Mental Health & Connecting with The Present MomentMental Health & Connecting with The Present Moment
A Quest for Well-Being
Therapist Samantha Maderer shares how mindfulness, simplified living and art therapy can help people relate differently to anxiety, depression and trauma. The conversation focuses on presence, language, and finding small, practical ways to ease suffering in everyday life.
47:18•26 May 2026
Mental Health, Mindfulness and Art: Staying Present with Samantha Maderer
Episode Overview
- Mental health is a spectrum that touches everyone, and therapy can be a supportive space rather than just a medical intervention.
- Attachment to stories, desires and future projections often intensifies human suffering, while mindfulness helps loosen that grip.
- Changing language from fixed identities (“I am anxious”) to experiences (“I’m experiencing anxiety”) can shift how people relate to their symptoms.
- Art therapy and storytelling give people ways to process trauma, create meaning and even find beauty in difficult experiences.
- Simplifying life, limiting overstimulation and spending still, phone-free time in nature can support a calmer, more present mind.
“Without that self-consciousness, I did not have suffering.”
Curious about how others navigate their sobriety journey? This conversation on *A Quest for Well-Being* zooms in on mental health, mindfulness, and the art of staying with the present moment, in a way that feels both gentle and very real.

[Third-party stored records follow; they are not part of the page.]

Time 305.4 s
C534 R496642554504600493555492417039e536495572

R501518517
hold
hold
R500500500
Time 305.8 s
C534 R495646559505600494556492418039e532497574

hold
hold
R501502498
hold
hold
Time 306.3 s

Florida-based therapist and art counsellor Samantha Maderer chats with host Valeria Teles about what mental health means today, especially after Covid showed how “everyone is capable to be somewhere on the spectrum of mental health.” Samantha links much of human suffering to our “attachment to our stories and desires and projections in the future,” drawing on Zen Buddhism and Taoism to describe a softer, more accepting way of being.

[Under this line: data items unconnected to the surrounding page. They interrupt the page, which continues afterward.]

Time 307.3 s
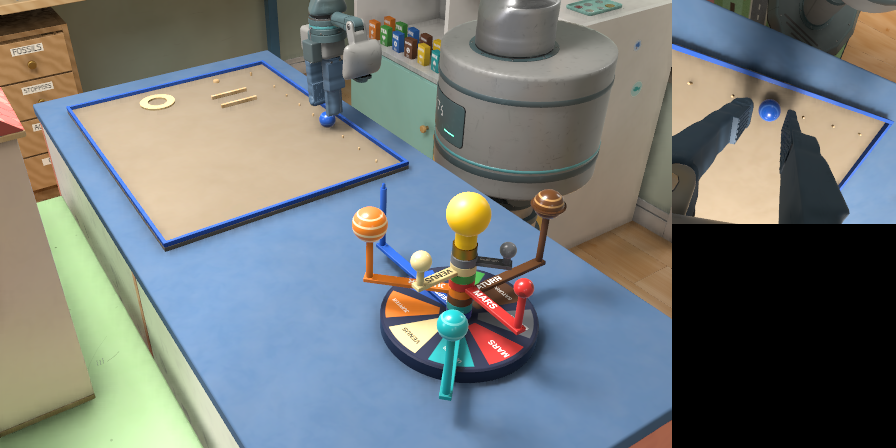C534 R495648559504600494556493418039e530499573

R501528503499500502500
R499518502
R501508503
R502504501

You’ll hear her describe a silent meditation retreat where, for a brief time, “I was not having that type of self-consciousness. And without that self-consciousness, I did not have suffering.” From there, she connects mindfulness to everyday therapy work: sitting with sensations, noticing thoughts without fighting them, and gently coming back to the moment again and again. Samantha also talks about rewriting personal narratives, especially for women with complex trauma.

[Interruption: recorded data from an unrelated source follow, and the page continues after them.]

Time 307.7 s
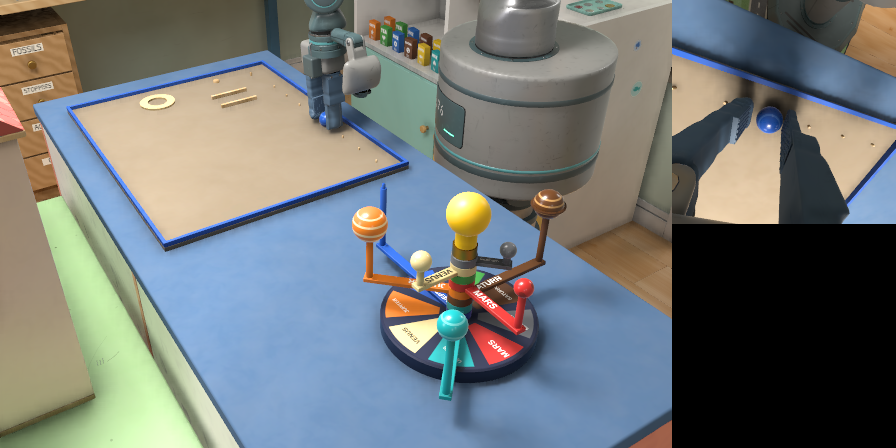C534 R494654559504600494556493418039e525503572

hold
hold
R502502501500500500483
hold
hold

Language matters: shifting from “I am an anxious person” to “I’m experiencing anxiety right now” opens space for choice and change. Art therapy becomes a powerful tool here, turning painful experiences into images and objects that clients can process, share, and even find beauty in. There’s plenty on overstimulation too—phones, busyness, constant doing—and the relief that comes from simplifying life, gardening, time in nature, and letting boredom reappear as a friend rather than an enemy.
If you’re interested in sobriety, trauma healing, or just calming a noisy mind, this conversation offers a calm, grounded look at how mindfulness, creativity, and a slower pace can support a clearer, more present life. What small step could you take today to give your mind a bit more quiet?